# Measures of “Trend” Inflation

In January 2012, the Federal Open Market Committee (FOMC) adopted a 2% inflation target. The inflation target they chose was based on the percentage change in the all-items (headline) personal consumption expenditures price index (PCEPI). The FOMC noted that deviations from the 2% target rate were likely in response to economic and financial developments, but that under appropriate monetary policy, inflation would average 2% over the longer run. In conventional models of inflation, the 2% inflation target rate—if credible—becomes a reasonable proxy for trend inflation and helps anchor long-run inflation expectations.

Over time, then, under a credible monetary policy, headline inflation should converge to its long-run trend rate, which is primarily determined by the monetary authority. Thus, the FOMC attempts to measure trend inflation because it is a potentially useful guideline for predicting future inflation over the time horizon the FOMC cares about (typically 1 to 3 years). Many FOMC members view *core* PCEPI as an acceptable measure of trend inflation, as it excludes food and energy prices from the all-items PCEPI.

Economists have long strived to measure trend inflation. Measures of the trend rate have ranged from the simple (e.g., core inflation, which was first calculated in the early 1970s) to the sophisticated (e.g., the New York Fed's Multivariate Core Trend model).

But there are other measures of trend inflation that many economists have used as an alternative to core PCEPI. The figure plots the following six PCEPI-based trend measures since January 2012 (the inflation rate is measured as 12-month percent changes):

- The Federal Reserve Bank of Cleveland's Median PCE;
- The Federal Reserve Bank of Dallas's Trimmed Mean PCE;
- The Federal Reserve Bank of New York's Multivariate Core Trend;
- The Federal Reserve Bank of San Francisco's Acyclical core PCE;
- The Federal Reserve Bank of San Francisco's Cyclical core PCE; and
- The Bureau of Economic Analysis (BEA) PCE price index for core services that excludes housing.

A detailed discussion of each series may be found at the links provided. The sixth index, which is derived from PCE data published by the BEA, was cited by Fed Chair Jerome Powell at the December 14, 2022, FOMC press conference: He stated it is one measure of core inflation that he was following closely because he viewed the measure as significantly influenced by the strength of the labor market.

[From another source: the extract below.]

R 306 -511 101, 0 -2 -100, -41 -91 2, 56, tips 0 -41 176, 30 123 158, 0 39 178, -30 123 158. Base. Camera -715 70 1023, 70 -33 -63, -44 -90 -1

As seen in the figure, the various measures of trend inflation can deviate considerably over time. Thus, policymakers may find it difficult to extract a reliable signal from each of these measures. For example, before the pandemic, some measures exceeded the 2% inflation target and some were below the target rate. One simple, alternative way to measure trend inflation is by calculating the geometric mean of the series. This series is also shown in the figure. The alternative trend inflation rate averaged 1.86% over the pre-pandemic period, which was closer to the FOMC's 2% inflation target than the core PCEPI inflation rate, which averaged 1.66%. By this metric, the geometric mean measure might thus be a good proxy for trend inflation.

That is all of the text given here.